Using data from large-scale experiments with entire families for Bangladesh, the research finds that both mothers’ and fathers’ risk, time and social preferences are significantly positively correlated with their children’s economic preferences. Results differ from evidence for rich countries.
GLO Discussion Paper No. 592, 2020 now forthcoming as
Economic preferences across generations and family clusters: A large-scale experiment in a developing country
by Chowdhury, Shyamal & Sutter, Matthias & Zimmermann, Klaus F.
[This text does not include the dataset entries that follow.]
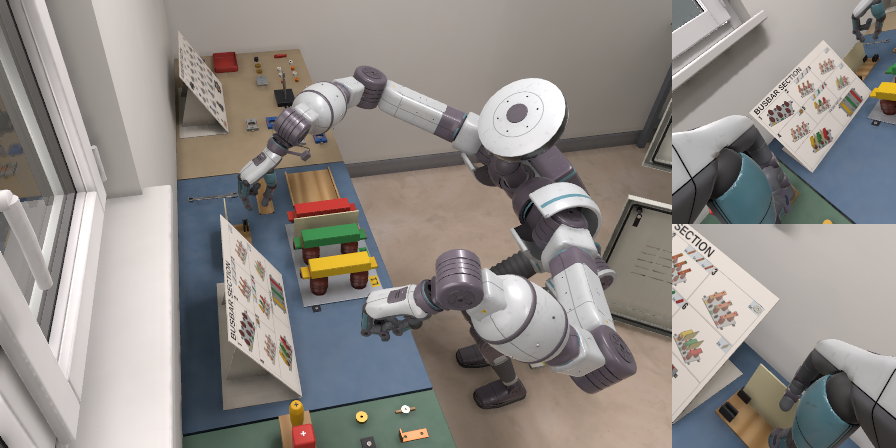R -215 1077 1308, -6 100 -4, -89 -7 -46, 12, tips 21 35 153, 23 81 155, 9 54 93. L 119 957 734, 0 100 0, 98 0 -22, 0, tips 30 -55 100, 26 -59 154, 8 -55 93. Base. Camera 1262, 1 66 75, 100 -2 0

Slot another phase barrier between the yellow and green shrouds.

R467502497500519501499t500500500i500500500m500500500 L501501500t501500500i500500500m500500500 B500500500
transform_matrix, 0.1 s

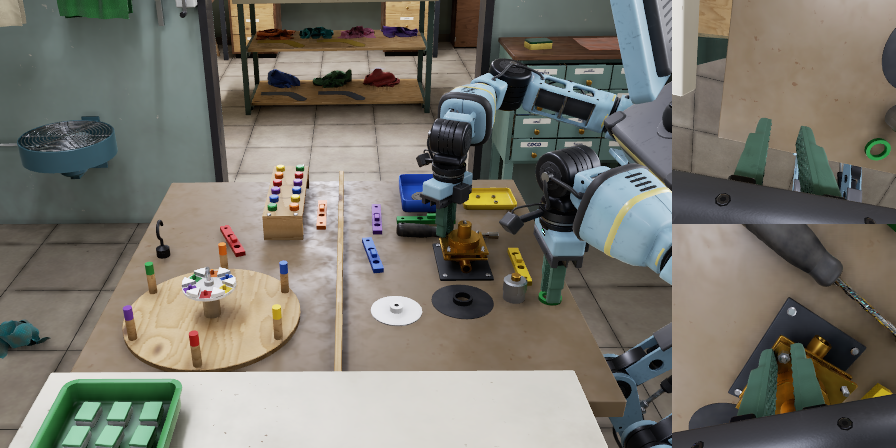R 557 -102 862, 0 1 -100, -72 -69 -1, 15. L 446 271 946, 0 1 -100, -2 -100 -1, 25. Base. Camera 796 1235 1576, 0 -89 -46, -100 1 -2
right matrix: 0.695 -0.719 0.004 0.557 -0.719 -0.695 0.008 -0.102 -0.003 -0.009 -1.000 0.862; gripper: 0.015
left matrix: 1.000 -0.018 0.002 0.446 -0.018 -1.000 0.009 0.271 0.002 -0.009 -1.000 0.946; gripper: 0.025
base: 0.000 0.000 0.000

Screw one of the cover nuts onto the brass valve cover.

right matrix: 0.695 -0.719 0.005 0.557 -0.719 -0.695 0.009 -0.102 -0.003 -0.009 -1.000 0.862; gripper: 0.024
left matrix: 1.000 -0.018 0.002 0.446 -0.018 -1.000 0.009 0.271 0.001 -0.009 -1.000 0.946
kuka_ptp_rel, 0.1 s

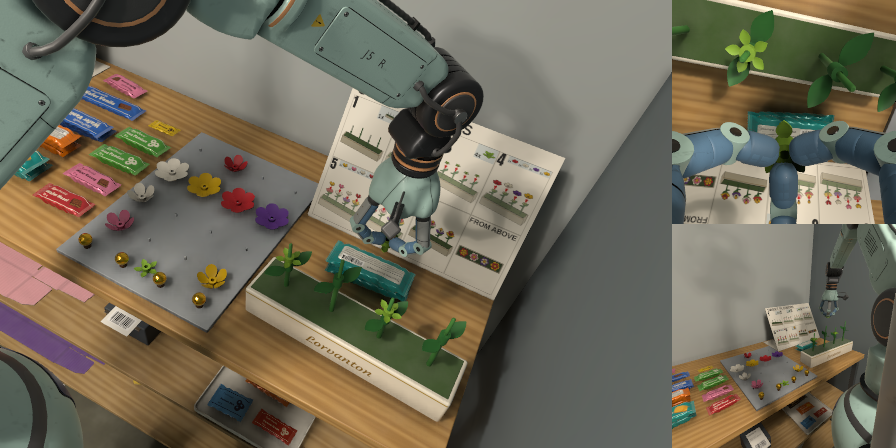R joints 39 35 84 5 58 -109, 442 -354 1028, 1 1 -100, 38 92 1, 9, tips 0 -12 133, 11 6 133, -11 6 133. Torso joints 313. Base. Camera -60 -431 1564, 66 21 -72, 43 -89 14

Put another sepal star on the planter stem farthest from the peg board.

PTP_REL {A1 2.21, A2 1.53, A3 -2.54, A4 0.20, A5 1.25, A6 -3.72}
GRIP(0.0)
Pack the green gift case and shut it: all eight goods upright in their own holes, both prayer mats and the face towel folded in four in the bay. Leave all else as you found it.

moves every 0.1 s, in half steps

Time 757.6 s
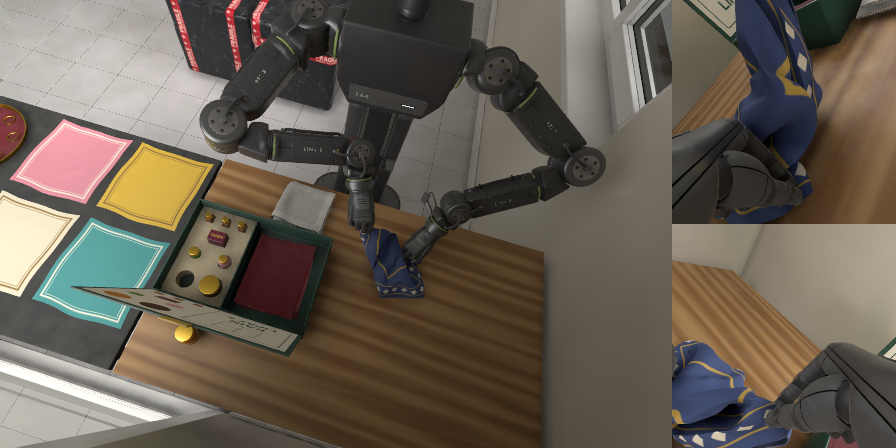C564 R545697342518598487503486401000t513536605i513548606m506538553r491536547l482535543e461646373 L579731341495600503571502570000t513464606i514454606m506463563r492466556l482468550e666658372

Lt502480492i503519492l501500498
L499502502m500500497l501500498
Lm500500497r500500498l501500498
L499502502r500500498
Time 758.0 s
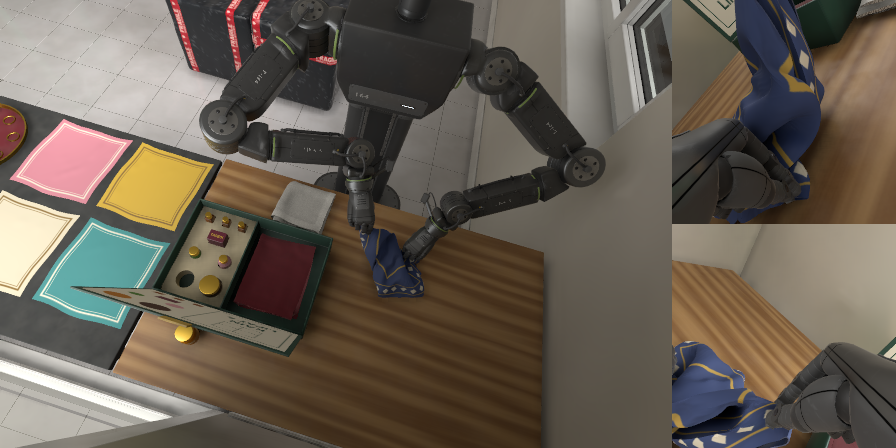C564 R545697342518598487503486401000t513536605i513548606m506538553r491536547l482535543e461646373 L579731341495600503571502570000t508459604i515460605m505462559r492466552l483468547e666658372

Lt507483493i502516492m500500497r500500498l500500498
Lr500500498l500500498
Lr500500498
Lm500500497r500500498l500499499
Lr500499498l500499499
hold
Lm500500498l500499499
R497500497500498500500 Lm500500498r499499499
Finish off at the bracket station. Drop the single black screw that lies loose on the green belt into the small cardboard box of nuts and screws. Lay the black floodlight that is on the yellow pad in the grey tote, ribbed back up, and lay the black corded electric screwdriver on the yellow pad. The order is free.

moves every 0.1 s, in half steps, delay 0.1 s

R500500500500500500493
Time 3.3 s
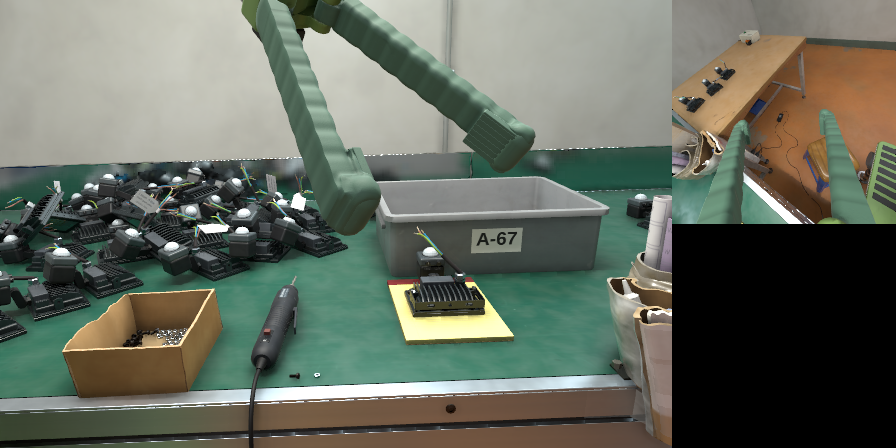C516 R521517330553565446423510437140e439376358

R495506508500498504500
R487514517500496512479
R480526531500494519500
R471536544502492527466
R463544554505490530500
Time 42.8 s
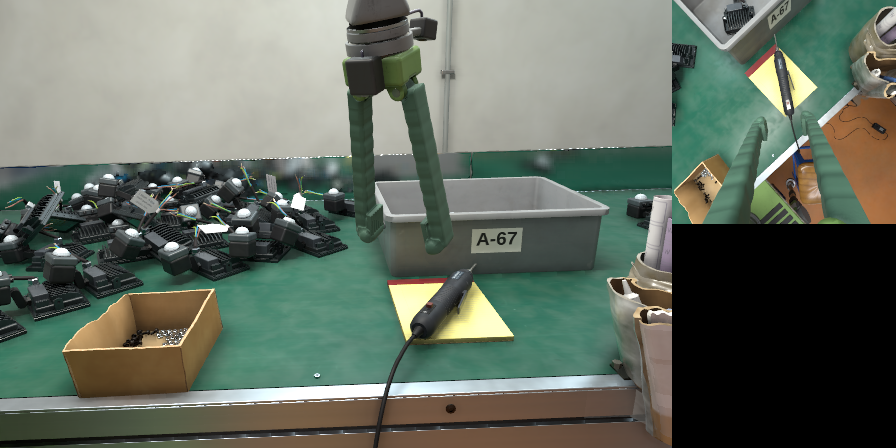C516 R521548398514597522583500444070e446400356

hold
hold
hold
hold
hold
in: Journal of Political Economy
GLO Fellows Shyamal Chowdhury and Matthias Sutter & GLO President Klaus F. Zimmermann
Author Abstract: Our large-scale experiment with 542 families from rural Bangladesh finds substantial intergenerational persistence of economic preferences. Both mothers’ and fathers’ risk, time and social preferences are significantly (and largely to the same degree) positively correlated with their children’s economic preferences, even when controlling for personality traits and socio-economic background. We discuss possible transmission channels and are the first to classify all families into one of two clusters, with either relatively patient, risk-tolerant and pro-social members or relatively impatient, risk averse and spiteful members. Classifications correlate with socio-economic background variables. We find that our results differ from evidence for rich countries.